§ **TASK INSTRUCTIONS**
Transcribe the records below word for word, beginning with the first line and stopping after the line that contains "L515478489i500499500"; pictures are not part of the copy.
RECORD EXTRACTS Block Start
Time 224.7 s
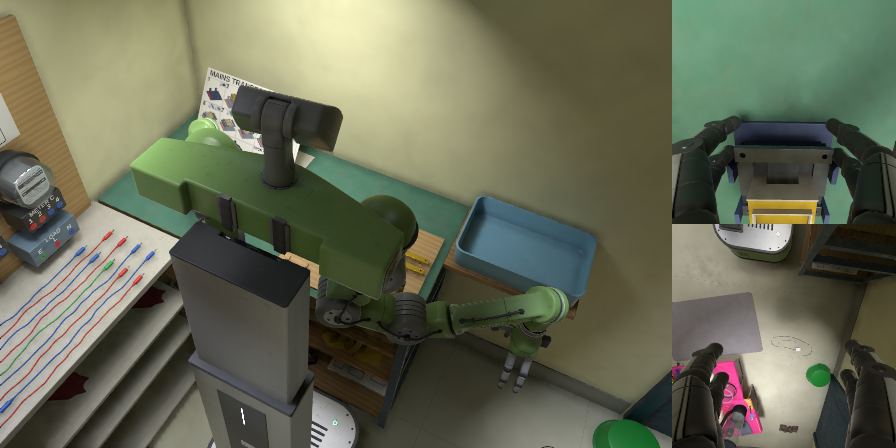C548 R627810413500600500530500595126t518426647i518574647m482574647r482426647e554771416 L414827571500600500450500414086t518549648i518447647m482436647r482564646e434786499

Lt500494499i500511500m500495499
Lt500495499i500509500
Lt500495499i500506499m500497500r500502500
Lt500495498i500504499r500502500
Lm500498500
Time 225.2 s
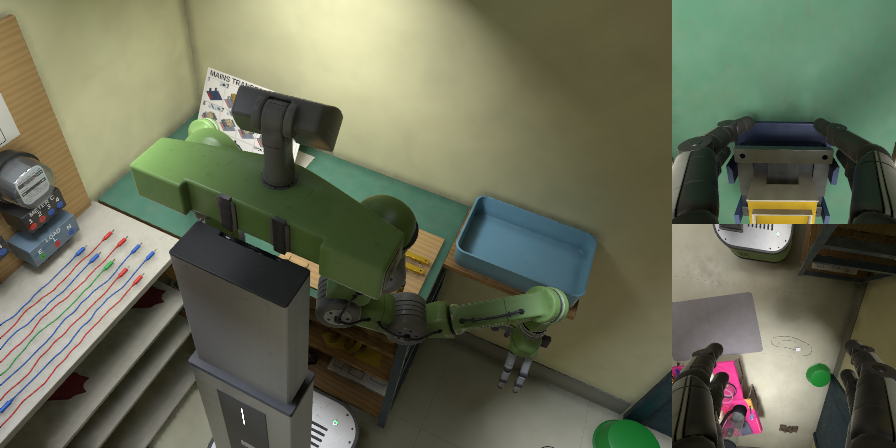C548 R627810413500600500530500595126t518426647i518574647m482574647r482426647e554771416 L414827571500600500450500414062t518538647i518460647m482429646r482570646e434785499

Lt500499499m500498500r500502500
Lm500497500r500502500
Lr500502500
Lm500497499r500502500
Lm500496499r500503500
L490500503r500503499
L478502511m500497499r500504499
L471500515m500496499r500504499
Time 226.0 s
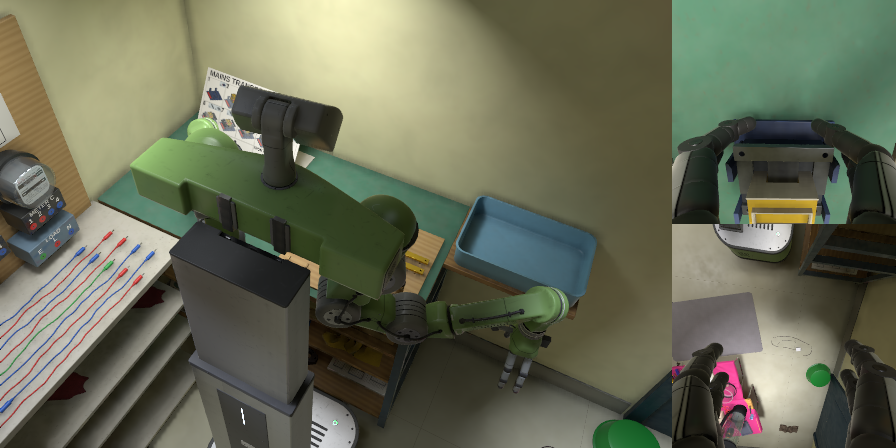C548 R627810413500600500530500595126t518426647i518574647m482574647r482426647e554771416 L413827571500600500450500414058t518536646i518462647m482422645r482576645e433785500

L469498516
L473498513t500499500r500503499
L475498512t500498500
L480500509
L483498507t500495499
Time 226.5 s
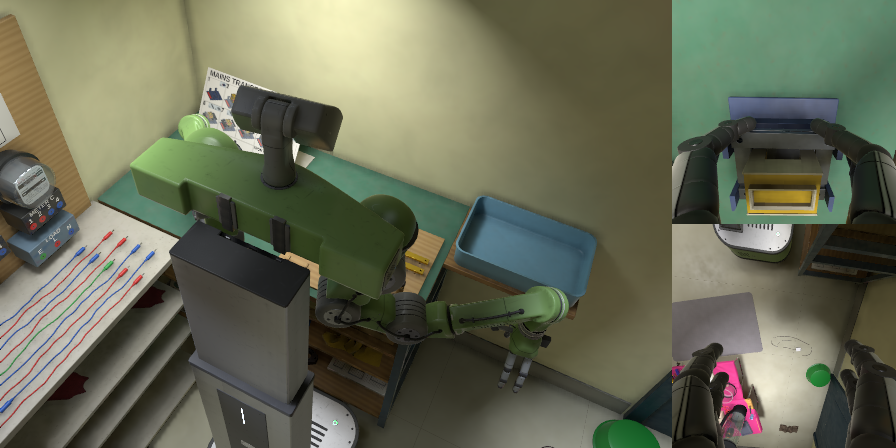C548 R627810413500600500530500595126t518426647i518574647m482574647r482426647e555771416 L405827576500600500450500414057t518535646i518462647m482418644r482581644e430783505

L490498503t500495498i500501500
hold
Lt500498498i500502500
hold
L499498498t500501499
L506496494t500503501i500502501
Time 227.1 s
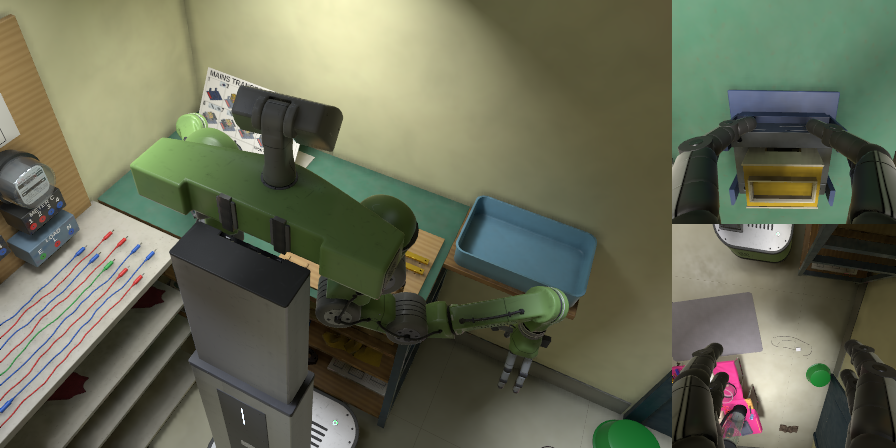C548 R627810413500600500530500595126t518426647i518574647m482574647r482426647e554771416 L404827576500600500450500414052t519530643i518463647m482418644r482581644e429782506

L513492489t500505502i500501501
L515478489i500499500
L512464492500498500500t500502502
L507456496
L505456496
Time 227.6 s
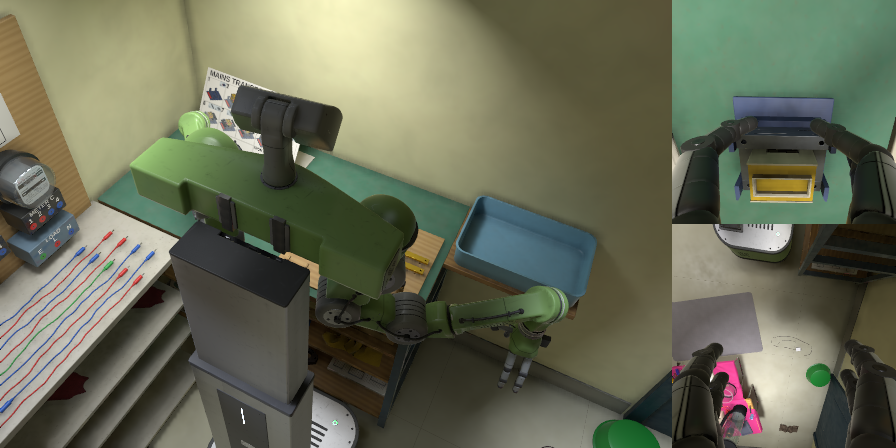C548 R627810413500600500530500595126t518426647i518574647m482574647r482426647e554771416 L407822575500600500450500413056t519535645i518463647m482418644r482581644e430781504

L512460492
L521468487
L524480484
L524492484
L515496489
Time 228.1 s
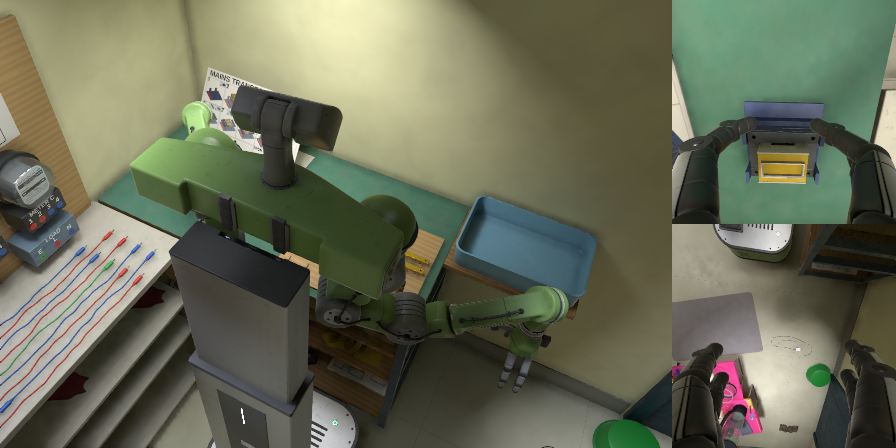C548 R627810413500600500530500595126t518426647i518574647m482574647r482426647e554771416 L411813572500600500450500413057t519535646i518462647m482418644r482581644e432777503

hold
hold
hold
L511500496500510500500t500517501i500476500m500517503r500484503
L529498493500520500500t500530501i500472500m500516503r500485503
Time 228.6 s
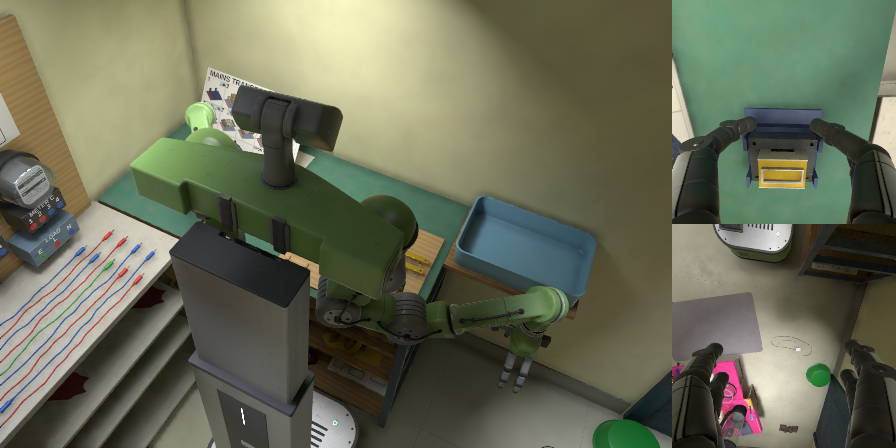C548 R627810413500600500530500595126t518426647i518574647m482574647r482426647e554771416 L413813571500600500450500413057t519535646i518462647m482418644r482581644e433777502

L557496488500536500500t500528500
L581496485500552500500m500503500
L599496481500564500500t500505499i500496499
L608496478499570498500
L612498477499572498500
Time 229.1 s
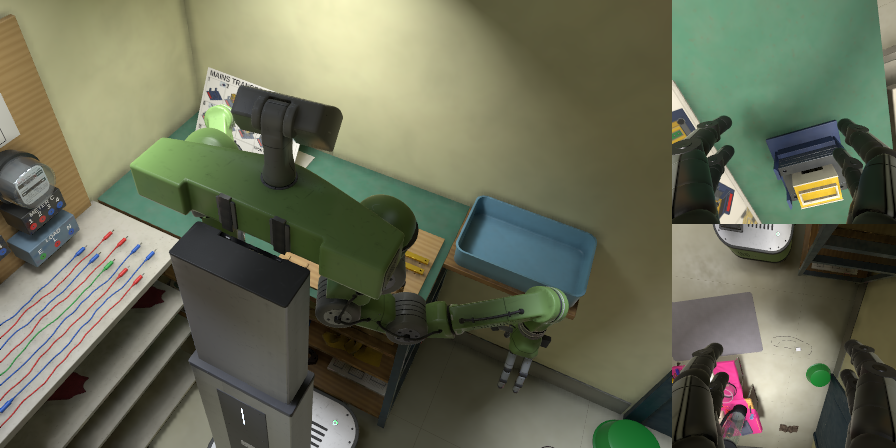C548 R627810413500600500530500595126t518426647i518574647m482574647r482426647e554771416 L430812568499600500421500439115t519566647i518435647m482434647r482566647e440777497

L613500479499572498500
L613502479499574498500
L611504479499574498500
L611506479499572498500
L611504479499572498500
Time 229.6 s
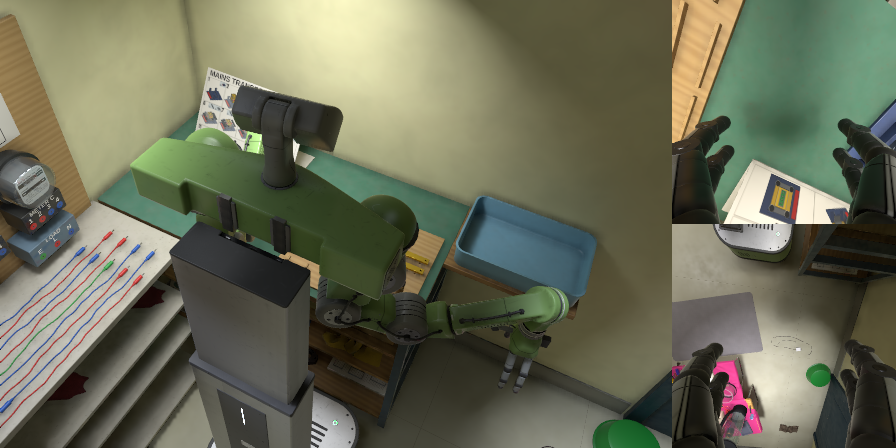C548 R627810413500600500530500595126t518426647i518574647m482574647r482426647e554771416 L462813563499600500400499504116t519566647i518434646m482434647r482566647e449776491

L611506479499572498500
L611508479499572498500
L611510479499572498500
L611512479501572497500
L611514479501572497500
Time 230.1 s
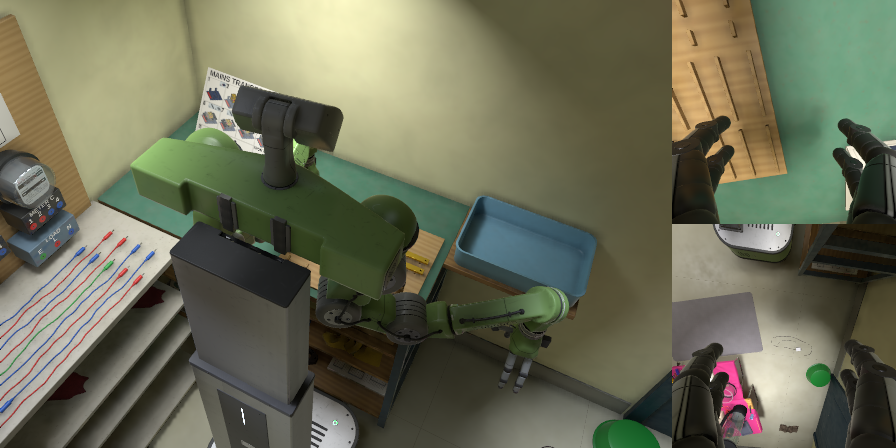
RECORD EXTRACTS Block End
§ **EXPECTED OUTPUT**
Time 224.7 s
C548 R627810413500600500530500595126t518426647i518574647m482574647r482426647e554771416 L414827571500600500450500414086t518549648i518447647m482436647r482564646e434786499

Lt500494499i500511500m500495499
Lt500495499i500509500
Lt500495499i500506499m500497500r500502500
Lt500495498i500504499r500502500
Lm500498500
Time 225.2 s
C548 R627810413500600500530500595126t518426647i518574647m482574647r482426647e554771416 L414827571500600500450500414062t518538647i518460647m482429646r482570646e434785499

Lt500499499m500498500r500502500
Lm500497500r500502500
Lr500502500
Lm500497499r500502500
Lm500496499r500503500
L490500503r500503499
L478502511m500497499r500504499
L471500515m500496499r500504499
Time 226.0 s
C548 R627810413500600500530500595126t518426647i518574647m482574647r482426647e554771416 L413827571500600500450500414058t518536646i518462647m482422645r482576645e433785500

L469498516
L473498513t500499500r500503499
L475498512t500498500
L480500509
L483498507t500495499
Time 226.5 s
C548 R627810413500600500530500595126t518426647i518574647m482574647r482426647e555771416 L405827576500600500450500414057t518535646i518462647m482418644r482581644e430783505

L490498503t500495498i500501500
hold
Lt500498498i500502500
hold
L499498498t500501499
L506496494t500503501i500502501
Time 227.1 s
C548 R627810413500600500530500595126t518426647i518574647m482574647r482426647e554771416 L404827576500600500450500414052t519530643i518463647m482418644r482581644e429782506

L513492489t500505502i500501501
L515478489i500499500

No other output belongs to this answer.